Answer, by acting now on a realisation that the only basis of competitiveness, whether against East or West, lies in investment, and most of all in the educational and skills capital of our people. That is the true measure of the wealth of the nation. By OECD (Organisation for Economic Co-operation and Development) standards, we are no more than an average investor. Compared with, say, France, Germany and the USA, Britain is well behind the game, and has been for years. To survive in a global economy 10 years from now, when China and India will be major players, we need to be ahead, not behind. In each of the three years of the forthcoming triennial review of public spending, the Chancellor needs progressively to increase the planned proportion of national income committed to education and skills. Last year's 5 per cent share needs to be pushed up to 6 per cent, worth an extra £10bn a year.
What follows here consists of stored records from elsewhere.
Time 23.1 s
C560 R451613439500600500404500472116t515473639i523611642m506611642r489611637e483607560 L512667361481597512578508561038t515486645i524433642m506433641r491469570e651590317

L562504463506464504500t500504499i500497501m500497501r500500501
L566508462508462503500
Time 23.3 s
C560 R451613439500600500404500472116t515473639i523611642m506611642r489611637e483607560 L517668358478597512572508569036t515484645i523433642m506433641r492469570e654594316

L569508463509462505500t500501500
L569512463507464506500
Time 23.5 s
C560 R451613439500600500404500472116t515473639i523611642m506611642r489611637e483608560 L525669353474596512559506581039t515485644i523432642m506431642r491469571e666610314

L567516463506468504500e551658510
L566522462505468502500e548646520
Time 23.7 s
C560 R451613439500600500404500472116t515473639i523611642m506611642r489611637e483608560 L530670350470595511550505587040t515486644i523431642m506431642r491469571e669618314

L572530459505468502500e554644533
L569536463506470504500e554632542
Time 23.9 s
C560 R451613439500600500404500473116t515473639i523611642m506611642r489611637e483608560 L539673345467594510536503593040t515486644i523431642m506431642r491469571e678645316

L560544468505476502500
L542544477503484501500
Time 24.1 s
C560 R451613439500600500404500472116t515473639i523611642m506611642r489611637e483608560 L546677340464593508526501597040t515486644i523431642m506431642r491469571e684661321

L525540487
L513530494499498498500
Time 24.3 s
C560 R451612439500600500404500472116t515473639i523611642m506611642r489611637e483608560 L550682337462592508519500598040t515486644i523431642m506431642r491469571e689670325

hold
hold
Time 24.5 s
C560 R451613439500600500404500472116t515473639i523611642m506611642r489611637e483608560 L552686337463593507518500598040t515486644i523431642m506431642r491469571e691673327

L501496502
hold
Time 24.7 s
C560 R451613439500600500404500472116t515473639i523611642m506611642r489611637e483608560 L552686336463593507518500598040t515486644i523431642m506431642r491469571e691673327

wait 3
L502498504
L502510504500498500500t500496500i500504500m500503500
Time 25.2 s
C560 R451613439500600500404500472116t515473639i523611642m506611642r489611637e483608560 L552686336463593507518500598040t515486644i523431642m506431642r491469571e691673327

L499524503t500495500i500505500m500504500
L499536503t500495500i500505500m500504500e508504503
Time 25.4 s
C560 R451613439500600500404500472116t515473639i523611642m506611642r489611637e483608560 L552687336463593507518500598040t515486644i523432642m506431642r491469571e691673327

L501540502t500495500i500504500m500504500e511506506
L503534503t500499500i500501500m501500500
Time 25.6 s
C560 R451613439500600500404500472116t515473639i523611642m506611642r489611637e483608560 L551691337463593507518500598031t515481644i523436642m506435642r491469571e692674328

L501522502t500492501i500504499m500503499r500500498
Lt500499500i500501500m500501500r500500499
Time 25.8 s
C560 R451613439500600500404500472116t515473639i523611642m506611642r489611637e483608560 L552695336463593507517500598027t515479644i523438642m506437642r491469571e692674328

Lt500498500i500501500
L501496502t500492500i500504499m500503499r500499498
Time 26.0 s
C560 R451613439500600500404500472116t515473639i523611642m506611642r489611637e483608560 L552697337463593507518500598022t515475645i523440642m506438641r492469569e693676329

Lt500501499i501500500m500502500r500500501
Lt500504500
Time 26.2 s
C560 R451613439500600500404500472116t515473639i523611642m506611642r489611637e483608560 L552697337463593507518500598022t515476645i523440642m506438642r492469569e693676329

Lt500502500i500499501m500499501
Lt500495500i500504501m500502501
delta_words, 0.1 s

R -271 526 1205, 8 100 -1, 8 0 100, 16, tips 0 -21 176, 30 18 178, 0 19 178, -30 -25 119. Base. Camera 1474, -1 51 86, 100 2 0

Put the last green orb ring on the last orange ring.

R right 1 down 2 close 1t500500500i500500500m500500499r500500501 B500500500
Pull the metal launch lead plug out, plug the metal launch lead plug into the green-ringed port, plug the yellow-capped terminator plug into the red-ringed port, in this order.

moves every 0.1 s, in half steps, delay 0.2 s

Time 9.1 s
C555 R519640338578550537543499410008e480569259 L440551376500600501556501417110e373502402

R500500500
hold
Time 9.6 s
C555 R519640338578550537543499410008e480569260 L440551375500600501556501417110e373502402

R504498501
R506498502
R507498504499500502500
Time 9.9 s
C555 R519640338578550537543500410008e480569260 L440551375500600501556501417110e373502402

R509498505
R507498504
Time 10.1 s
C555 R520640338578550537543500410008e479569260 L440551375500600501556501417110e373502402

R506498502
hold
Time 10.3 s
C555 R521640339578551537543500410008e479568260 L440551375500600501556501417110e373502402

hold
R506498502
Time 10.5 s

The Government has, impressively, set a target of one half of young people under 30 in higher education by 2010. But will it be realistic about the cost? By the late Nineties, 25 years of expansion and tight control of finance had produced a 40 per cent cut in the amount spent per student on teaching in universities. That cut has now been halted.

Britain does well in international comparisons for university drop-out rates and for the quality of university teaching. That superiority will disappear unless we recognise that offering widening participation to non-traditional, often less well-prepared students means increasing the cost of teaching. So, it is not simply providing resources to match expansion, but facing the fact of a rising curve to educate those who have missed out at school.

As part of their submission to the Chancellor for the triennial spending decisions, the universities have said that over the three years they will need an extra £10bn. Big money, and that is only a fraction of the need over education as a whole.

The main battle for our future has to be won in the schools and colleges. It is here that we must lift the percentages of students achieving middle-grade performance, the so-called levels two and three, where we compare so badly, for example, with Germany. And if we are to make big inroads into the 10 per cent who leave school with little to show for it, we must find the additional resources for our primary schools. If we don't, the unsuccessful pupils are likely to regress ever further behind their peers, destined for a life in which unemployment and low income are part of their expectations. Putting that right will cost.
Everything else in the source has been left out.